Namun Kagawa tak sekedar melakukan hibridisasi, ia mampu membangun ceritanya sendiri dengan dahsyat dan memikat. Bahkan tidak seperti Rawling yang mengabaikan alasan keberadaan dunia sihir selain dunia manusia, Kagawa melakukan rasionalisasi atas hal itu. Ia misalnya mengungkap kenapa kaum feary tidak melakukan invasi terhadap para mortal yang disebabkan kemampuan bertempur, bahkan kehidupan mereka akan melemah dan binasa dalam dunia manusia yang dipenuhi logam.

Di sisi lain, cerita dalam buku ini penuh dengan metafora dan simbolisasi. Rasionalitas dan logika peradaban modern dalam bentuk teknologi, diandaikan sebagai sebuah ancaman bagi dunia Nevernever yang lahir buah rasa dan imaji manusia. Akan saya petikkan kata-kata Grimalkin kepada Meghan ihwal Nevernever yang diambang sekarat: “Mortal tak percaya pada apa pun selain ilmu pengetahuan. Bahkan anak-anak pun terpengaruh. Mereka mencemooh cerita-cerita lama dan lebih tertarik pada perangkat terbaru, Komputer atau video game. Mereka tak lagi mempercayai monster atau sihir. Ketika teknologi mengambil alih dunia, keyakinan dan imajinasi memudar, dan begitu juga kami” (hlm. 236).

Hal ini dikarenakan prinsip ilmu pengetahuan adalah untuk menjadikan semua hal dapat dijelaskan dan logis. Faery dan Nevernever bersifat magis, tidak logis dan tidak dapat dijelaskan, dengan demikian ilmu pengetahuan tidak dapat membuktikan keberadaan faery. Sehingga menurut ilmu pengetahuan faery tidak ada, dan ketidakpercayaan seperti itu berakibat fatal bagi eksistensi faery.

Menyusuri petualangan Meghan yang dituangkan dalam buku setebal empat ratus enam puluh dua halaman ini, bukan sekedar menawarkan eksotisme dunia faery yang mengundang decak kagum imajinasi pembaca lengkap dengan makhluk-makhluk aneh di dalamnya, bukan pula mengumbar kengerian maupun suspense bagi pembaca.
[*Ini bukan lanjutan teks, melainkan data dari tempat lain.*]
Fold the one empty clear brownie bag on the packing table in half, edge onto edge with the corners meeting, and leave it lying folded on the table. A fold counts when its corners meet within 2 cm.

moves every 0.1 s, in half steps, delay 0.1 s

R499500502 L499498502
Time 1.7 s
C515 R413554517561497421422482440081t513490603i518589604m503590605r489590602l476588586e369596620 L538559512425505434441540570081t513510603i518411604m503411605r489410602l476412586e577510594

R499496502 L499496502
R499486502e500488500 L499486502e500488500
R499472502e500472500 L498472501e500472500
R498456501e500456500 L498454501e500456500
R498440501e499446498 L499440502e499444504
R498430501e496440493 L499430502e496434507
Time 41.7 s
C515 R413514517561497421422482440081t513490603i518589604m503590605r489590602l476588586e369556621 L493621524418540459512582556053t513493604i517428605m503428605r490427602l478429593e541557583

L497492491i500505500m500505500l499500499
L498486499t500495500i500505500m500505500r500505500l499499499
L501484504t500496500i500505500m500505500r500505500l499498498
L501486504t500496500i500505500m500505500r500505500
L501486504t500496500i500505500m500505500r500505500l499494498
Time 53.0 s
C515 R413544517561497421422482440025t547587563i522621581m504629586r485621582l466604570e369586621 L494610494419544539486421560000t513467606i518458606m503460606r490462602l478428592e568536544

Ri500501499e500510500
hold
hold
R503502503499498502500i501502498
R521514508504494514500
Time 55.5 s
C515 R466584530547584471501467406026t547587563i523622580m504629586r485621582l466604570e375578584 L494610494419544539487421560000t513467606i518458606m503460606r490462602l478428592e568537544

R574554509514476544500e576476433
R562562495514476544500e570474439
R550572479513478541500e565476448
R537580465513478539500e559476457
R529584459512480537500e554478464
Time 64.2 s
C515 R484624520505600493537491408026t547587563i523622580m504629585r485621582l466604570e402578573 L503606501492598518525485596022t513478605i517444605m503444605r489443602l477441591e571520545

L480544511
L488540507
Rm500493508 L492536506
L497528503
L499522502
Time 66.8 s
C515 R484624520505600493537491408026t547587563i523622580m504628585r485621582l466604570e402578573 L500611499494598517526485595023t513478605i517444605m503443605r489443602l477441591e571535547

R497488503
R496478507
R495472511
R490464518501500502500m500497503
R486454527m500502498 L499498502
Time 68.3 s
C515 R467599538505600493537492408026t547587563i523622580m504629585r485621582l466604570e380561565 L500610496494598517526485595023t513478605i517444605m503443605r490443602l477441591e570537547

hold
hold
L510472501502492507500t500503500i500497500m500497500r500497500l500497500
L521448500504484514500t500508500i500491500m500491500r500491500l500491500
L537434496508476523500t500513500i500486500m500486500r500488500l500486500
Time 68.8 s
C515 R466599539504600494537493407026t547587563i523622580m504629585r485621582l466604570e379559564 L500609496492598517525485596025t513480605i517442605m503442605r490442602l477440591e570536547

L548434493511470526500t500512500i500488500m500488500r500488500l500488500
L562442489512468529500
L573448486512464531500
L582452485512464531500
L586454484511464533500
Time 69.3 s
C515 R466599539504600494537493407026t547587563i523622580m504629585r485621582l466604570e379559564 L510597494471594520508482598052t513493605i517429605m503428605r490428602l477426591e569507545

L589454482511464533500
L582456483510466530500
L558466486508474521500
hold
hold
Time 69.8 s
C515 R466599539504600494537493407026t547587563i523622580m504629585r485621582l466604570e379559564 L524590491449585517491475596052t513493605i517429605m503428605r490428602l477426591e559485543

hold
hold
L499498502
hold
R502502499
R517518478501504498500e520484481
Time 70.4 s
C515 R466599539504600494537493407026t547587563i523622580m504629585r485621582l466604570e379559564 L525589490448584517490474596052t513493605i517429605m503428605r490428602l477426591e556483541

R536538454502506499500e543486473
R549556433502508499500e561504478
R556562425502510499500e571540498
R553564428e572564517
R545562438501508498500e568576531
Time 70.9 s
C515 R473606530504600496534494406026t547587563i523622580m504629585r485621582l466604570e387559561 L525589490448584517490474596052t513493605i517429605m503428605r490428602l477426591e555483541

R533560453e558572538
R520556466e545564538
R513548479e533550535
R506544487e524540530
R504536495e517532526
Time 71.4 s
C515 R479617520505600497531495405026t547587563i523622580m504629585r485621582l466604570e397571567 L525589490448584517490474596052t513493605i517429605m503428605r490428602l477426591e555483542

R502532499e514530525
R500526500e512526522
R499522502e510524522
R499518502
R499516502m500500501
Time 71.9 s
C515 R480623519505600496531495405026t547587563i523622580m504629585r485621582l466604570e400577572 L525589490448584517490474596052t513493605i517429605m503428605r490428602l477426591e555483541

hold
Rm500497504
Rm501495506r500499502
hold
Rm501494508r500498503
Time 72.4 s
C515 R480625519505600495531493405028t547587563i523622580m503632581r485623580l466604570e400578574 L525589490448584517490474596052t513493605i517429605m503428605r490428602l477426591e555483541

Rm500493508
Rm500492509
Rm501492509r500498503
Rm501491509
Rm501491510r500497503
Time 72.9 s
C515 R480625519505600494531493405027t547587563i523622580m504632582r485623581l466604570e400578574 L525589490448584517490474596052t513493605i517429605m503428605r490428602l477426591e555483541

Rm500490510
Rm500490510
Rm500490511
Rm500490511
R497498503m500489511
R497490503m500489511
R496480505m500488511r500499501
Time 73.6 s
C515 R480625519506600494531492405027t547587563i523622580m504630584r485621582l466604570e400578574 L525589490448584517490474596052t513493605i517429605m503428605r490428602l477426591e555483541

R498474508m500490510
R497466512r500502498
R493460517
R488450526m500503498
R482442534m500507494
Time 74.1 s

Namun nilai-nilai luhur kekeluargaan yang perankan oleh Megan Chase maupun persahabatan dari Grimalkin, Puck dan Pangeran Ash menjadikan novel ini bukan sekedar menyuguhkan hibridisasi dalam kisah fantasi modern, namun penuh muatan moral yang hendak ditularkan. Terlebih terdapat gugatan yang dilayangkan terhadap absurditas peradaban modern, membuat buku ini memiliki nilai tambah sebagai sebuah bahan permenungan bagi pembaca.